I vaguely remember looking into flex/bison a long while back and deciding that it was far to complex for me and I did not understand anything. I was surprised how easy it is to get going with pegjs.
Edit: I just took a peek at this flex/bison introductory article: http://gnuu.org/2009/09/18/writing-your-own-toy-compiler/4/. Ouch!
Wow, you got it. Thank you. Check this out:
What I was doing:
What happens with --cache:
And there it is right in the pegjs documentation: And there is even a check box on the interactive page at pegjs.org/online
Exactly the exponential time problem I had. I was just getting too tired and stupid to find that after fighting with this thing all day.
Thanks again.
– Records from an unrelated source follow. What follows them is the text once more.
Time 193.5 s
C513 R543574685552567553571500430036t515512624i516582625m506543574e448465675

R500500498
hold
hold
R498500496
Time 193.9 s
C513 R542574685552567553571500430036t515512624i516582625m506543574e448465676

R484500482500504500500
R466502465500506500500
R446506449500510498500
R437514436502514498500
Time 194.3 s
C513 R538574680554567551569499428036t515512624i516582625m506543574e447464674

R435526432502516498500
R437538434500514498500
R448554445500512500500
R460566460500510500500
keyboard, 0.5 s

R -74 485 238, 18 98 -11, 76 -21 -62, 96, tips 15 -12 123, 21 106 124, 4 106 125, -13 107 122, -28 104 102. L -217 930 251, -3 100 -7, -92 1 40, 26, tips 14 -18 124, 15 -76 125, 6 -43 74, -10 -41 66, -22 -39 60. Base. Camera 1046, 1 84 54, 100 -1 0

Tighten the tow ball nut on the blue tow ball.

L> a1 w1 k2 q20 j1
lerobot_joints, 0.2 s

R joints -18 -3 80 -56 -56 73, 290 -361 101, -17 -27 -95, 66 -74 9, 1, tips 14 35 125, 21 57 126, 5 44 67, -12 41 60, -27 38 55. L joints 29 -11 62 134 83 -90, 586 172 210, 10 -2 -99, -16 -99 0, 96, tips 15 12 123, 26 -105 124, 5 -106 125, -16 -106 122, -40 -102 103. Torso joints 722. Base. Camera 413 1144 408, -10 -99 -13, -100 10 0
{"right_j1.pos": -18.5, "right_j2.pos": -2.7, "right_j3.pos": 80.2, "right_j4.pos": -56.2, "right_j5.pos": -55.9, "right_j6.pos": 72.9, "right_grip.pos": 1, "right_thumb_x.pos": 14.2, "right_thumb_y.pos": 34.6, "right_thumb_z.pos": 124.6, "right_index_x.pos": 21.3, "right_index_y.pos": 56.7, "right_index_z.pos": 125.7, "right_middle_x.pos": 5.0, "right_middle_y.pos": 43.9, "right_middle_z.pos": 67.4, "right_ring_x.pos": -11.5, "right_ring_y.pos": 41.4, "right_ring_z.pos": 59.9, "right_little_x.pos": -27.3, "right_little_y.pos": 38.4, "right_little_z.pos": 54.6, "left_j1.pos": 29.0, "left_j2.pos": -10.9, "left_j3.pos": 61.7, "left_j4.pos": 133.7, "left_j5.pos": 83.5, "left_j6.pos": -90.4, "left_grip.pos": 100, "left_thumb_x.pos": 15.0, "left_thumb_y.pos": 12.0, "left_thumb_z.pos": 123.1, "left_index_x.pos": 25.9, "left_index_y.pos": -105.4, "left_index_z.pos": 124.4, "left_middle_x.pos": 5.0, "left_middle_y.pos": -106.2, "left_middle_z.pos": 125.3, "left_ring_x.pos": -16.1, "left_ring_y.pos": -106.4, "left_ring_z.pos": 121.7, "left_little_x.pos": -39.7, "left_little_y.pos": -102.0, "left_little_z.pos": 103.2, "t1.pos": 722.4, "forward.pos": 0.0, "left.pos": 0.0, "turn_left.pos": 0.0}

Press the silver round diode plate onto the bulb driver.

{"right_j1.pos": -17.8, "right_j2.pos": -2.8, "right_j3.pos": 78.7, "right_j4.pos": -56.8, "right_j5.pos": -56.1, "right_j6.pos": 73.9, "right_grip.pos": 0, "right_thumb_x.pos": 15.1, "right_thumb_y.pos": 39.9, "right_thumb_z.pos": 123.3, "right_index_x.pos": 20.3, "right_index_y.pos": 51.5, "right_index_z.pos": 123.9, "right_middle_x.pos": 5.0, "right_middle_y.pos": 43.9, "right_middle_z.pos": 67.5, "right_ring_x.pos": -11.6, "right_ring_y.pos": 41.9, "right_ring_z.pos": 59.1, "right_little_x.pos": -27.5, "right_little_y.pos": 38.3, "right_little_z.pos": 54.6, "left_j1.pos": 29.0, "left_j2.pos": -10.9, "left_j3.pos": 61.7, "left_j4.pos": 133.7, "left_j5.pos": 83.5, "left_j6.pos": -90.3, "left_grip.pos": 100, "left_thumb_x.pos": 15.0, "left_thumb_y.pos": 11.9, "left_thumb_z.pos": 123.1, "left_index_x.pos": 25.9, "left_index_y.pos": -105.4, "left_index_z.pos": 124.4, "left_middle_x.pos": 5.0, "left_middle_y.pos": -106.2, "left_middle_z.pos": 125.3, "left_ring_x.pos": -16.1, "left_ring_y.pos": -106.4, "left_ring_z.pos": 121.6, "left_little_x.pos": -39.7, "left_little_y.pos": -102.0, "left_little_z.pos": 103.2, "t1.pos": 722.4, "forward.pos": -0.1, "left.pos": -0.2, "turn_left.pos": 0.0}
No we are in business again.
New turbo-charged pasm.js is now up on github.
It compiles, but the only interesting thing it does so far is dlopen a .so file that will eventually be a compiler module and then instantiate a subclass of CompilerModule defined in the .so file. I don't even know that it actually does this - all I know is that it doesn't throw any errors.
I'll start a new thread about this soon.
EDIT: We've been having this discussion in the test forum all this time?
As it is I have just been playing and experimenting with pegjs. If this ever gets near being a complete PASM parser and code generator I might put on the Prop forum or somewhere.